We implement CDR-Tree algorithm in Microsoft Visual C++ 6.0 for experimental analysis and performance evaluation. The experimental environment and datasets are clearly described in Section 4.1. In Section 4.2, we demonstrate how the accuracy of CDR-Trees is affected by different drifting levels. We compare the accuracy of C4.5 to that of the model extracted from the CDR-Tree in Section 4.3. Finally, the comparison of execution time among CDR-Tree, the model extracted from the CDR-Tree, and C5.0 is given in Section 4.4.

All experiments here are done on a 3.0GHz Pentium IV machine with 512 MB DDR memory, running Windows 2000 professional. Due to the lack of a benchmark containing concept-drifting datasets, our experimental datasets are generated by IBM data generator. We use IBM data generator because we want to generate several kinds of datasets to evaluate our CDR-Tree. In our experiment, four classification functions, Functions F3, F5, F43 and F45, are randomly selected to generate the experimental datasets.

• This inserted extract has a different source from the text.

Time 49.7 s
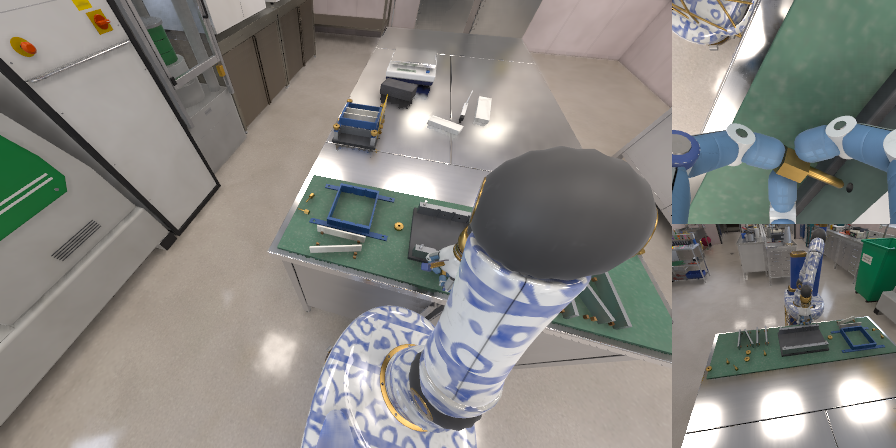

In order to analyze the performance of our CDR-Tree under different drifting ratios R%

(i.e. the proportion of drifting instances to all instances), we use the four functions mentioned above to generate required experimental datasets. For each function, the noise level is set to 5% and the dataset generated by IBM data generator is regarded as the original/first dataset in the data stream. Then we code a program to amend the first dataset and generate the second ones as a new dataset. Our program works as follows: First, it randomly picks up one instance S in the original dataset and randomly selects attributes am (1 ≤ m ≤ 5) for reference. Instances, which have the same and values in all attributes am to that of S, are picked out. The class label and values belonging to am of these picked out instances are then replaced by a random value in the corresponding value-domain. The main principle of our program is that concept drifts are caused by the variances of some attributes. We limit the number of referable attributes less

than five since drifting concepts should be caused by some but not a lot attribute values and there are only nine basic attributes in IBM data generator. If the number of drifting instances is less than the requirement, the program goes on next loop to get more drifting instances. On the contrary, if there are more instances satisfy the requirement, R % instances are randomly picked up as drifting ones. As a result, each function generates five second datasets with different drifting ratios. A total 4 old datasets and 20 new datasets are generated in our experiments. Every dataset includes 10000 instances and the 10-fold cross-validation test method is applied to all experiments. That is, each experimental dataset is divided into 10 parts of which nine parts are used as training sets and the remaining one as the testing set. In the following experiments, we will use D(i) to denote a dataset generated by Function Fi and D(i,R) to represent a dataset with R% drifting ratio resulting from D(i).